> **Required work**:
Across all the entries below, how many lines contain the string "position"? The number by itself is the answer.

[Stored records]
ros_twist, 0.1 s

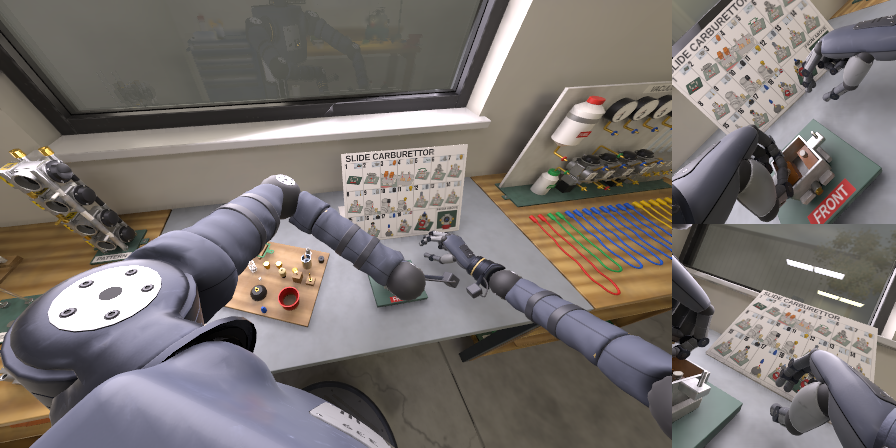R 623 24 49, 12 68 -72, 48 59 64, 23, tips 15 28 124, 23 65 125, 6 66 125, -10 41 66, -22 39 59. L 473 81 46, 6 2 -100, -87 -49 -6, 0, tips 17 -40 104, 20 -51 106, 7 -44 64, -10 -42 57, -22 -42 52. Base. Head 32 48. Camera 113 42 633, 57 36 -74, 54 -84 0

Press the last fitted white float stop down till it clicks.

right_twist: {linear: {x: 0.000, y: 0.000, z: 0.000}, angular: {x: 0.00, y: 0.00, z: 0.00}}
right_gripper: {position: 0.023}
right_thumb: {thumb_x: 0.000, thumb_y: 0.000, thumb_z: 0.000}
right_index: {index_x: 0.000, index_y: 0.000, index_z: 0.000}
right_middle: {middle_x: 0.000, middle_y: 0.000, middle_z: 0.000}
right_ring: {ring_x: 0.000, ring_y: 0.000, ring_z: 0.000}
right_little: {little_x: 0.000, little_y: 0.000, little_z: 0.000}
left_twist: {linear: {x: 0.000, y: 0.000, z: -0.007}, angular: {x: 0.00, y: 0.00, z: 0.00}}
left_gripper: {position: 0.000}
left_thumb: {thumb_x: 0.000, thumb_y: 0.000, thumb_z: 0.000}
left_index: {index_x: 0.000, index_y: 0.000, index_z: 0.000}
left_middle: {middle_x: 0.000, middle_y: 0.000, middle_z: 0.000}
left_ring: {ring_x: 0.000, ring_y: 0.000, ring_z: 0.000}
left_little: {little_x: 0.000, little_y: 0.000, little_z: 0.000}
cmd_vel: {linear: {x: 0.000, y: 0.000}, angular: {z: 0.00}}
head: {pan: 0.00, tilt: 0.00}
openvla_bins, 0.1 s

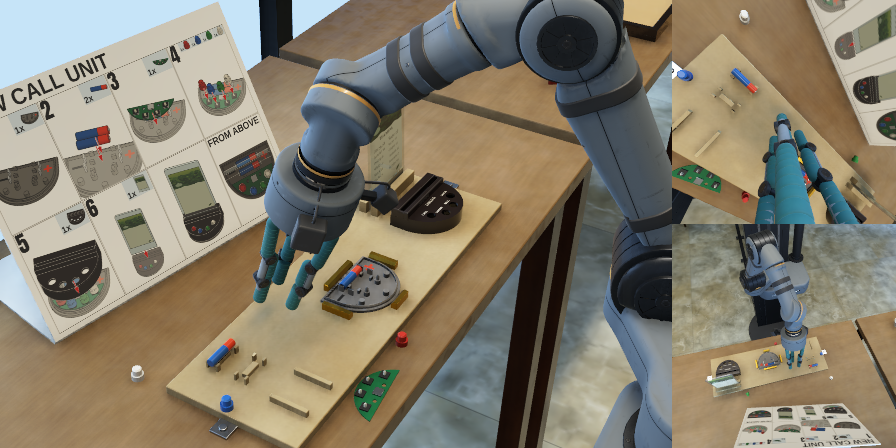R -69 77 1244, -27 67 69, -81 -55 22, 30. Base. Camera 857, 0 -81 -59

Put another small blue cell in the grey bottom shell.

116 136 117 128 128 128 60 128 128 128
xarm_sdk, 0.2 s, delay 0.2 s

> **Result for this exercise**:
2